Over the past few months, we have been working with several of our partners that share the common goal of improving OpenStreetMap. To that end, they have generously funded the launch of a global imagery service powered by DigitalGlobe Maps API. This will open more data and imagery to aid OSM editing. OSM contributors will see a new DigitalGlobe imagery source, in addition to imagery provided by our partners, Bing and Mapbox.

📷 Updating Google Maps with Deep Learning

If you’re in the mapping space, seeing any of this R&D that Google is doing is mind-boggling.

Aerial imagery with the Mavic

April 24, 2017 • #

At work we’ve been building an integration between Fulcrum and DroneDeploy, a service for automating drone flight and data capture for aerial imagery. It’s compatible with the Mavic, so I gave it a shot with some test flights over my house.
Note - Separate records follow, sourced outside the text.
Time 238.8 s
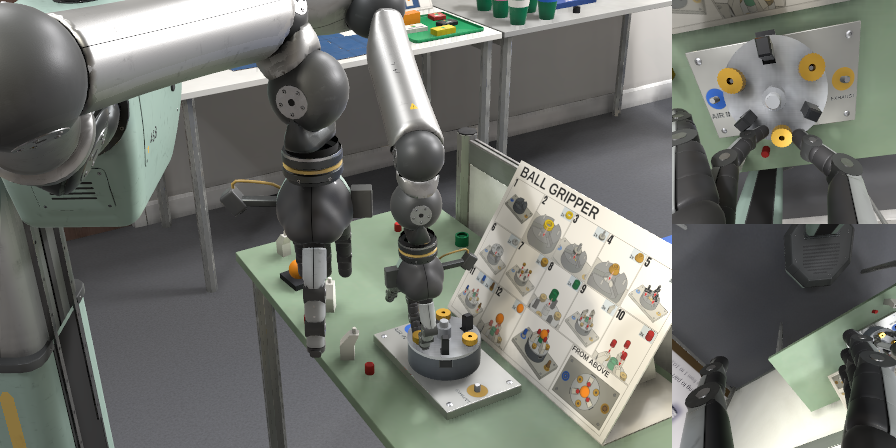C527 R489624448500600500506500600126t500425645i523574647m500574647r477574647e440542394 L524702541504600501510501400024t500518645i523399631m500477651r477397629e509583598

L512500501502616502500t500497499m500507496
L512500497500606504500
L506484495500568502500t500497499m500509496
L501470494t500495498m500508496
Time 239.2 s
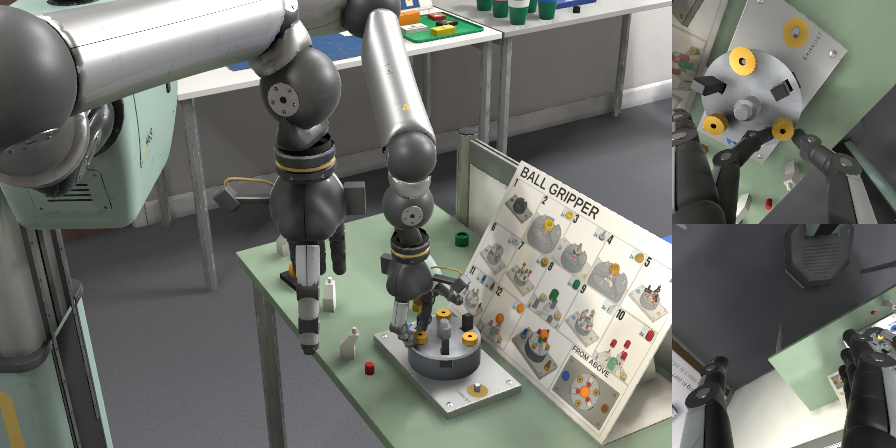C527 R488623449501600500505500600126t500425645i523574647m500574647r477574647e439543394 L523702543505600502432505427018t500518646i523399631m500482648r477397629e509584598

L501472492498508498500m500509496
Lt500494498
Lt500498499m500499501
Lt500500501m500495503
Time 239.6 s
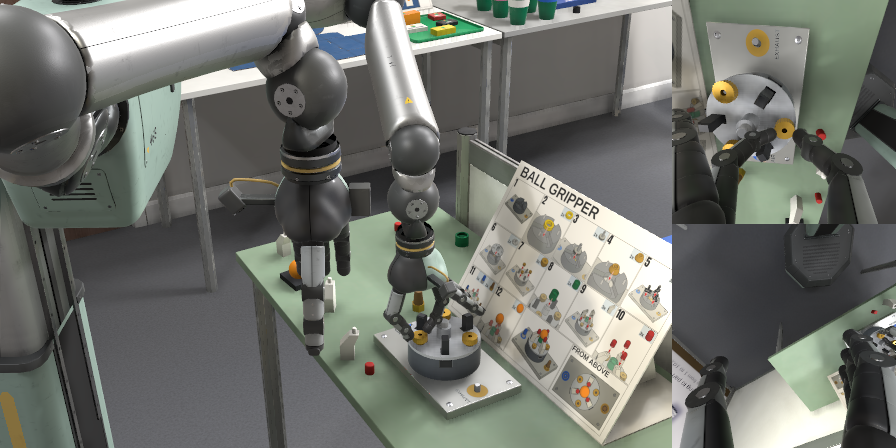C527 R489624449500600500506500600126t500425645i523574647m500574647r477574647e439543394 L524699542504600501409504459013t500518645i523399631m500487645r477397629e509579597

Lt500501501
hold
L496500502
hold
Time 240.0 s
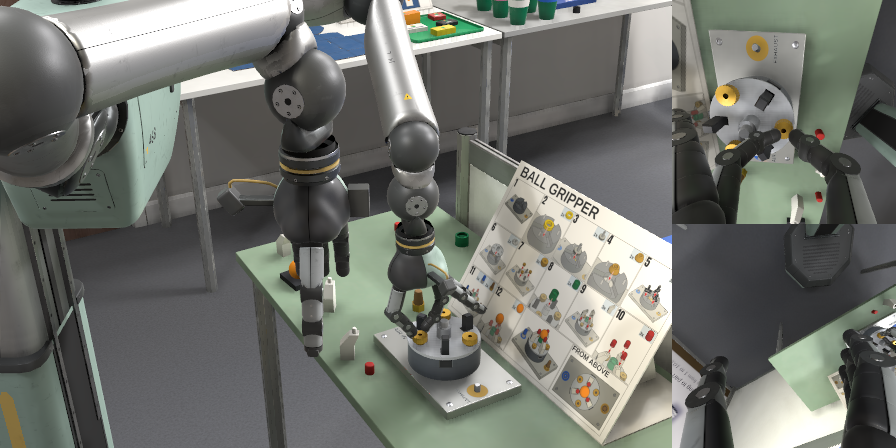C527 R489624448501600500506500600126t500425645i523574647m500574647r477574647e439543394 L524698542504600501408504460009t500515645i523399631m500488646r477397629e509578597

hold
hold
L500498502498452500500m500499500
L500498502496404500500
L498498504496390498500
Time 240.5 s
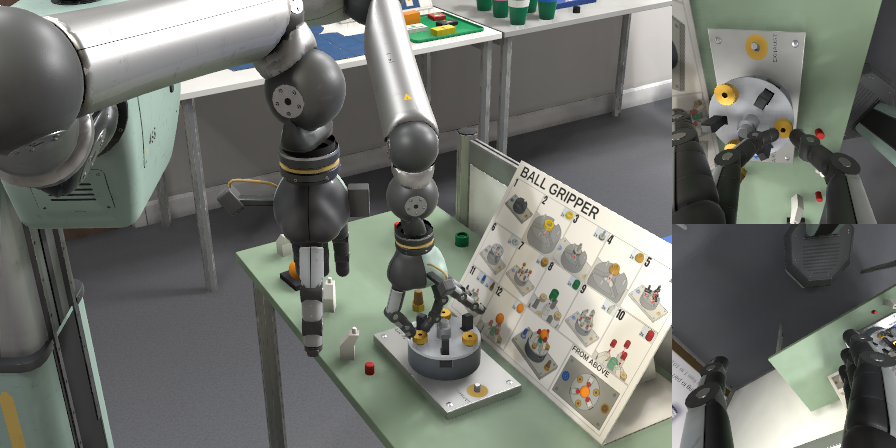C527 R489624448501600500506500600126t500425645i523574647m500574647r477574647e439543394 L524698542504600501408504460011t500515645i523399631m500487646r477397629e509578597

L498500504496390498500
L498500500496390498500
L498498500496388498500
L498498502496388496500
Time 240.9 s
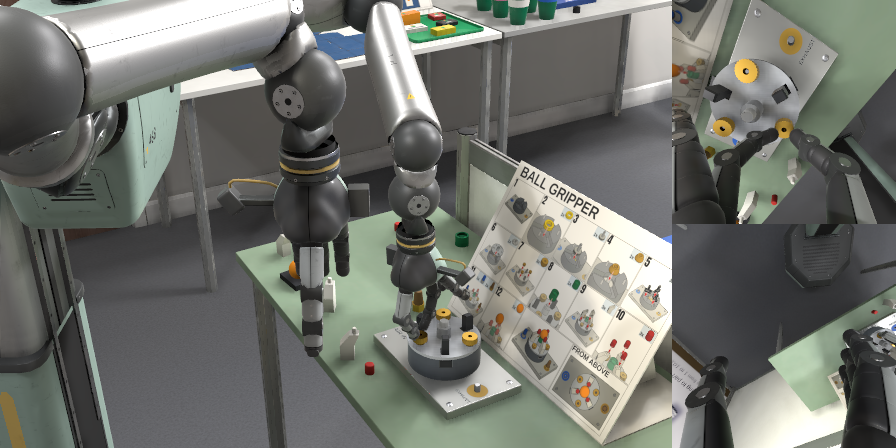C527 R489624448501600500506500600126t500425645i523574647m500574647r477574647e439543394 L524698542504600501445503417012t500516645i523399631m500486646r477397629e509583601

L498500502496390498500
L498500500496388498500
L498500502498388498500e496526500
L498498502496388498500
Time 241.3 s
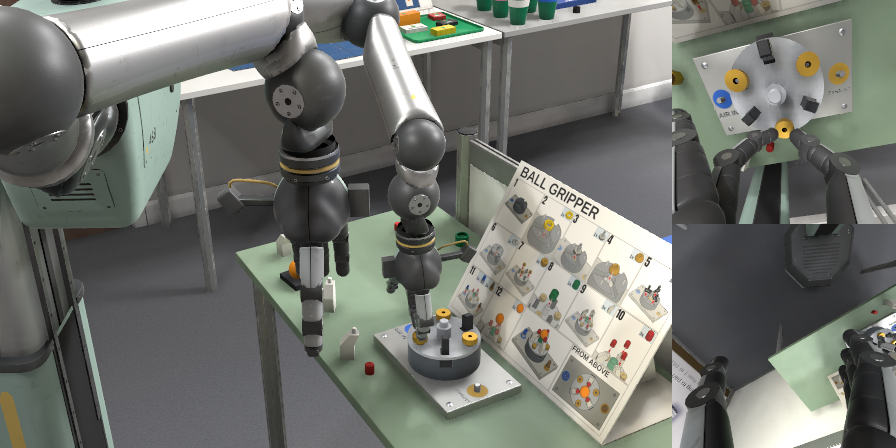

The idea is simple: use DroneDeploy to draw on a map the area you want to survey from above, and their app handles building the flight plan, sending it to the drone, and flying the waypoints to take all the photos. You then take the pictures from the drone’s storage and upload to your DroneDeploy project for processing. It stitches them into a single mosaic and does a few other data processing functions to give you maps of NDVI plant health, elevation, and even a 3D model of the scene.

Aerials of my house

This data is from a 3 minute flight over my house at about 150 feet. The post-processed scene reports 0.75 acres at 0.6 in/pixel resolution. Only 13 stills required to create this image. It’s pretty impressive for a few minutes of setup and a few minutes of flying. In the full-res images you can actually see Elyse and I clearly standing in the backyard. She was a little spooked as it took off, but loved the landing!